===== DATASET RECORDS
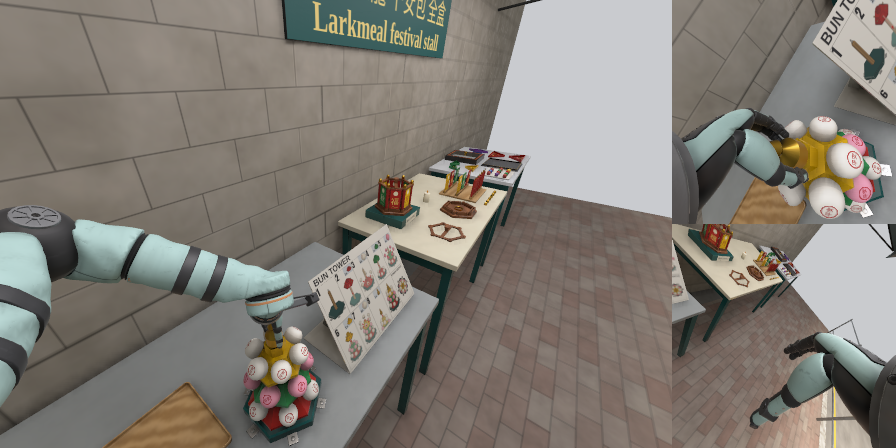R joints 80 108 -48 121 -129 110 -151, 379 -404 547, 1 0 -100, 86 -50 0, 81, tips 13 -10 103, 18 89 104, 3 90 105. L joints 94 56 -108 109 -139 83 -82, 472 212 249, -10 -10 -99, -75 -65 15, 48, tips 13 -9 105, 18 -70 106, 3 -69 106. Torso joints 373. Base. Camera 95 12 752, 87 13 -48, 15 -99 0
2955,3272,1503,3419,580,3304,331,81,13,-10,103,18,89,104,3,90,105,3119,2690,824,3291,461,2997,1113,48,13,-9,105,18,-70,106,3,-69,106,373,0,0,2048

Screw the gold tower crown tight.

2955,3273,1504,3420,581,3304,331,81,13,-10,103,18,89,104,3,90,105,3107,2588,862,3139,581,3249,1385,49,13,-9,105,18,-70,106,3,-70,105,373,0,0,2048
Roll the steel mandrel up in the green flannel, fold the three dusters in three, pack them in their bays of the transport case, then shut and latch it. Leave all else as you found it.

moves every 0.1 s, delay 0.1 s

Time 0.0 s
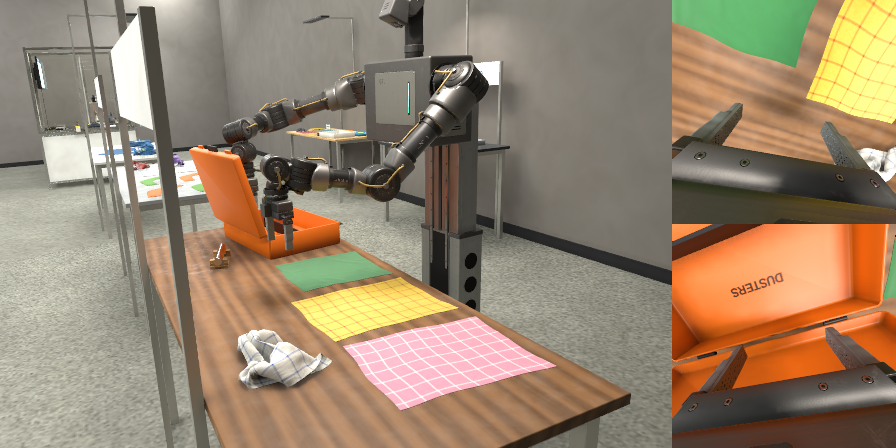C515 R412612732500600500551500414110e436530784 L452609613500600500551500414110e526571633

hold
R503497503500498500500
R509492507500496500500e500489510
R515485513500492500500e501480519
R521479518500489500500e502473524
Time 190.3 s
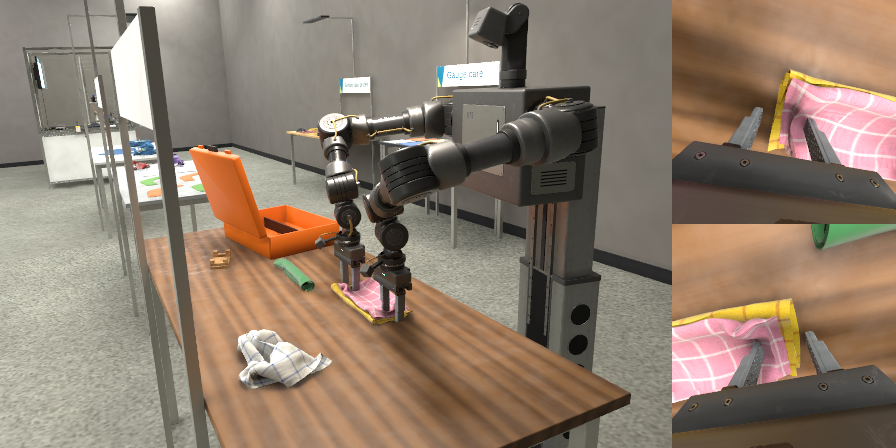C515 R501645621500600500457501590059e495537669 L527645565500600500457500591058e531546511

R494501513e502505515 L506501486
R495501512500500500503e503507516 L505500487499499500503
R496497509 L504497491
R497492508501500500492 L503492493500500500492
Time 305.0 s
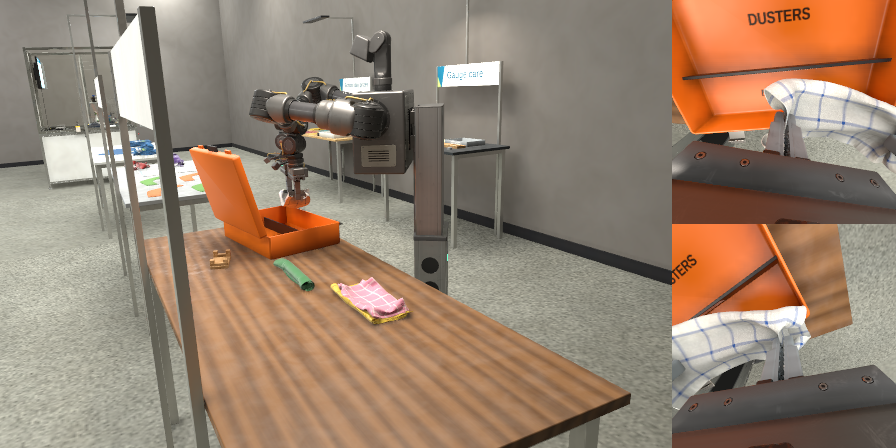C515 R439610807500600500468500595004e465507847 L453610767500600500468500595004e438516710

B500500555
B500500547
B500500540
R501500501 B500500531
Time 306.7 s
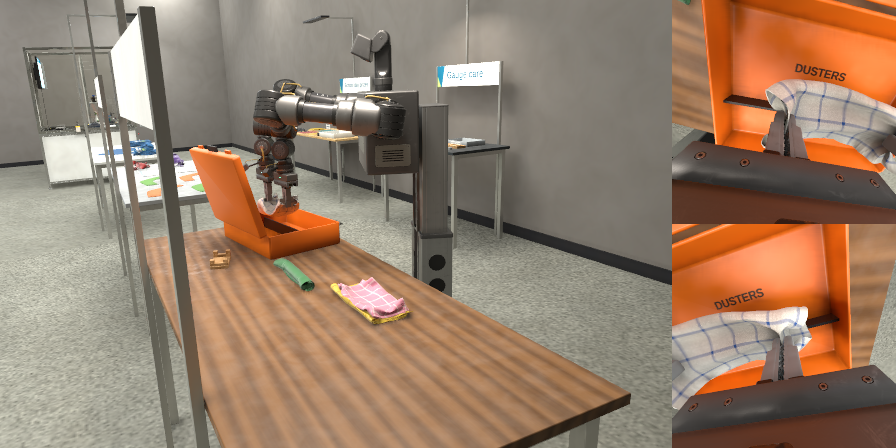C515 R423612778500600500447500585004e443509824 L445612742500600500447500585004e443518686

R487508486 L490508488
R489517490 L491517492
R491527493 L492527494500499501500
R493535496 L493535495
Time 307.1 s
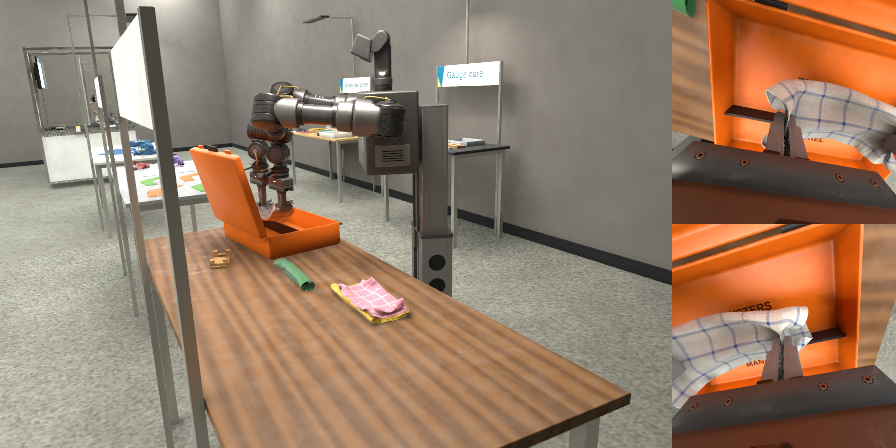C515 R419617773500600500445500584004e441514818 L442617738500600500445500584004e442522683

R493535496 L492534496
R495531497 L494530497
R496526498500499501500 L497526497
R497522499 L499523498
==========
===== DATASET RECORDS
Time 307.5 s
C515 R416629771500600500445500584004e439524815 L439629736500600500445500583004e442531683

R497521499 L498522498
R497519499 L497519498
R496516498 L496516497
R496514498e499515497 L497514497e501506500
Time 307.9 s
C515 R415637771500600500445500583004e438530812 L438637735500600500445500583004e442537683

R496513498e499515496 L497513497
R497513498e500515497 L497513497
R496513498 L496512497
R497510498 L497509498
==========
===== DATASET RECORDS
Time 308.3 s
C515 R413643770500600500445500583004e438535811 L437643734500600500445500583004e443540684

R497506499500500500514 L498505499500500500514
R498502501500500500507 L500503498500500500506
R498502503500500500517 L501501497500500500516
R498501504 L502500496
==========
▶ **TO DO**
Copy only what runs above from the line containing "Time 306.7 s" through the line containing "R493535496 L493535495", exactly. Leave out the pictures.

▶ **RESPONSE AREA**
Time 306.7 s
C515 R423612778500600500447500585004e443509824 L445612742500600500447500585004e443518686

R487508486 L490508488
R489517490 L491517492
R491527493 L492527494500499501500
R493535496 L493535495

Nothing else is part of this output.